MultivariateNormalDiag

class paddle.fluid.layers.MultivariateNormalDiag(loc, scale)[source]

A multivariate normal (also called Gaussian) distribution parameterized by a mean vector and a covariance matrix.

Parameters
  • loc (list|numpy.ndarray|Variable) – The mean of multivariateNormal distribution.

  • scale (list|numpy.ndarray|Variable) – The positive definite diagonal covariance matrix of

  • distribution. (multivariateNormal) –

Examples

import numpy as np
from paddle.fluid import layers
from paddle.fluid.layers import MultivariateNormalDiag

a_loc_npdata = np.array([0.3,0.5],dtype="float32")
a_loc_tensor = layers.create_tensor(dtype="float32")
layers.assign(a_loc_npdata, a_loc_tensor)

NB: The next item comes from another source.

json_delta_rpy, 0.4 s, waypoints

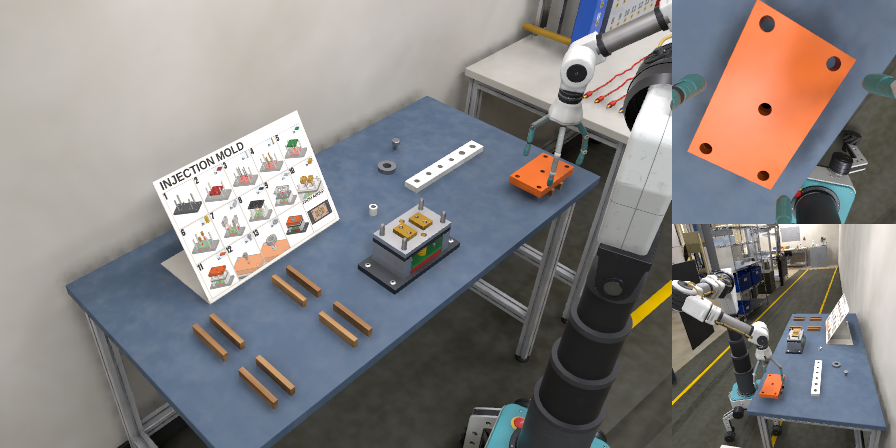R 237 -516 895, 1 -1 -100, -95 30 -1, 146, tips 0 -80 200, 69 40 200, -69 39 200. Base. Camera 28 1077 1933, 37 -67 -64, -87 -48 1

a_scale_npdata = np.array([[0.4,0],[0,0.5]],dtype="float32")
a_scale_tensor = layers.create_tensor(dtype="float32")
layers.assign(a_scale_npdata, a_scale_tensor)

b_loc_npdata = np.array([0.2,0.4],dtype="float32")
b_loc_tensor = layers.create_tensor(dtype="float32")
layers.assign(b_loc_npdata, b_loc_tensor)

b_scale_npdata = np.array([[0.3,0],[0,0.4]],dtype="float32")
b_scale_tensor = layers.create_tensor(dtype="float32")
layers.assign(b_scale_npdata, b_scale_tensor)

a = MultivariateNormalDiag(a_loc_tensor, a_scale_tensor)
b = MultivariateNormalDiag(b_loc_tensor, b_scale_tensor)

a.entropy()
# [2.033158] with shape: [1]
b.entropy()
# [1.7777451] with shaoe: [1]

a.kl_divergence(b)
# [0.06542051] with shape: [1]
log_prob(value)

Log probability density/mass function.

sample()

Sampling from the distribution.

entropy()

Shannon entropy in nats.

Returns

Shannon entropy of Multivariate Normal distribution.

Return type

Variable

kl_divergence(other)

The KL-divergence between two Multivariate Normal distributions.

Parameters

other (MultivariateNormalDiag) – instance of Multivariate Normal.

Returns

kl-divergence between two Multivariate Normal distributions.

Return type

Variable